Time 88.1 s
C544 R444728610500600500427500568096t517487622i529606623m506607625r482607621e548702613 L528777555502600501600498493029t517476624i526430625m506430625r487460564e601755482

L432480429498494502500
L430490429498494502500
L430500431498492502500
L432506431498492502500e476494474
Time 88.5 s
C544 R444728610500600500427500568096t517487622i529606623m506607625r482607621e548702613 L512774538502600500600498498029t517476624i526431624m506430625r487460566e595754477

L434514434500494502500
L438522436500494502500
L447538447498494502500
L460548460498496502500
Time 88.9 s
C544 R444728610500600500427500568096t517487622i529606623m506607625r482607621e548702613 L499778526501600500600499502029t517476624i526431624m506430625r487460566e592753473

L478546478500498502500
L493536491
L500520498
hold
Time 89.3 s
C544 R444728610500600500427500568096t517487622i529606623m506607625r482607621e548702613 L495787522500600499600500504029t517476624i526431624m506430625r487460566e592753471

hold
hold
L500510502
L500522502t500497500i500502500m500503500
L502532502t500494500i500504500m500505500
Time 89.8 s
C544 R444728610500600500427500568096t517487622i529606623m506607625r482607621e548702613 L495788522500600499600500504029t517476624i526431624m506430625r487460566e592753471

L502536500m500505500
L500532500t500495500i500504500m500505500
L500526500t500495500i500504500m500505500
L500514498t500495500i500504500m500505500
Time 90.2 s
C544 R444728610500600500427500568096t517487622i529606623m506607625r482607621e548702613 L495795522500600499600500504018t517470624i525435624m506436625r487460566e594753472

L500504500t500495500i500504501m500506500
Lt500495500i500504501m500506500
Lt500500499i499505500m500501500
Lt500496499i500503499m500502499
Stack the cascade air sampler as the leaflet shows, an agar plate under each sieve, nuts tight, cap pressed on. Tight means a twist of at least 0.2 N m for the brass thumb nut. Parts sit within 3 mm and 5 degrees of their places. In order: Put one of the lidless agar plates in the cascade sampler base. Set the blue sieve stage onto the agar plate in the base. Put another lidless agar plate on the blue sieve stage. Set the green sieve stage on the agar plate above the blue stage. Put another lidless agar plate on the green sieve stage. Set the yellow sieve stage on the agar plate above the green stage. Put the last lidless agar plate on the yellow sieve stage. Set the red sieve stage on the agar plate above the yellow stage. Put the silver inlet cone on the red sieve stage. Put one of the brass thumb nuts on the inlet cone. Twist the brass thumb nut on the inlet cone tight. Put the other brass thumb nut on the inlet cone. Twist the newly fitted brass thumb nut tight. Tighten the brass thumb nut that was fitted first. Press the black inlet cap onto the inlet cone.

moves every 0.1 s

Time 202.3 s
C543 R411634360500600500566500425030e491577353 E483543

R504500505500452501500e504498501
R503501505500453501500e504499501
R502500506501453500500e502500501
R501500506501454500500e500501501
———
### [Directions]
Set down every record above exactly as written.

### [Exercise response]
Time 88.1 s
C544 R444728610500600500427500568096t517487622i529606623m506607625r482607621e548702613 L528777555502600501600498493029t517476624i526430625m506430625r487460564e601755482

L432480429498494502500
L430490429498494502500
L430500431498492502500
L432506431498492502500e476494474
Time 88.5 s
C544 R444728610500600500427500568096t517487622i529606623m506607625r482607621e548702613 L512774538502600500600498498029t517476624i526431624m506430625r487460566e595754477

L434514434500494502500
L438522436500494502500
L447538447498494502500
L460548460498496502500
Time 88.9 s
C544 R444728610500600500427500568096t517487622i529606623m506607625r482607621e548702613 L499778526501600500600499502029t517476624i526431624m506430625r487460566e592753473

L478546478500498502500
L493536491
L500520498
hold
Time 89.3 s
C544 R444728610500600500427500568096t517487622i529606623m506607625r482607621e548702613 L495787522500600499600500504029t517476624i526431624m506430625r487460566e592753471

hold
hold
L500510502
L500522502t500497500i500502500m500503500
L502532502t500494500i500504500m500505500
Time 89.8 s
C544 R444728610500600500427500568096t517487622i529606623m506607625r482607621e548702613 L495788522500600499600500504029t517476624i526431624m506430625r487460566e592753471

L502536500m500505500
L500532500t500495500i500504500m500505500
L500526500t500495500i500504500m500505500
L500514498t500495500i500504500m500505500
Time 90.2 s
C544 R444728610500600500427500568096t517487622i529606623m506607625r482607621e548702613 L495795522500600499600500504018t517470624i525435624m506436625r487460566e594753472

L500504500t500495500i500504501m500506500
Lt500495500i500504501m500506500
Lt500500499i499505500m500501500
Lt500496499i500503499m500502499
Stack the cascade air sampler as the leaflet shows, an agar plate under each sieve, nuts tight, cap pressed on. Tight means a twist of at least 0.2 N m for the brass thumb nut. Parts sit within 3 mm and 5 degrees of their places. In order: Put one of the lidless agar plates in the cascade sampler base. Set the blue sieve stage onto the agar plate in the base. Put another lidless agar plate on the blue sieve stage. Set the green sieve stage on the agar plate above the blue stage. Put another lidless agar plate on the green sieve stage. Set the yellow sieve stage on the agar plate above the green stage. Put the last lidless agar plate on the yellow sieve stage. Set the red sieve stage on the agar plate above the yellow stage. Put the silver inlet cone on the red sieve stage. Put one of the brass thumb nuts on the inlet cone. Twist the brass thumb nut on the inlet cone tight. Put the other brass thumb nut on the inlet cone. Twist the newly fitted brass thumb nut tight. Tighten the brass thumb nut that was fitted first. Press the black inlet cap onto the inlet cone.

moves every 0.1 s

Time 202.3 s
C543 R411634360500600500566500425030e491577353 E483543

R504500505500452501500e504498501
R503501505500453501500e504499501
R502500506501453500500e502500501
R501500506501454500500e500501501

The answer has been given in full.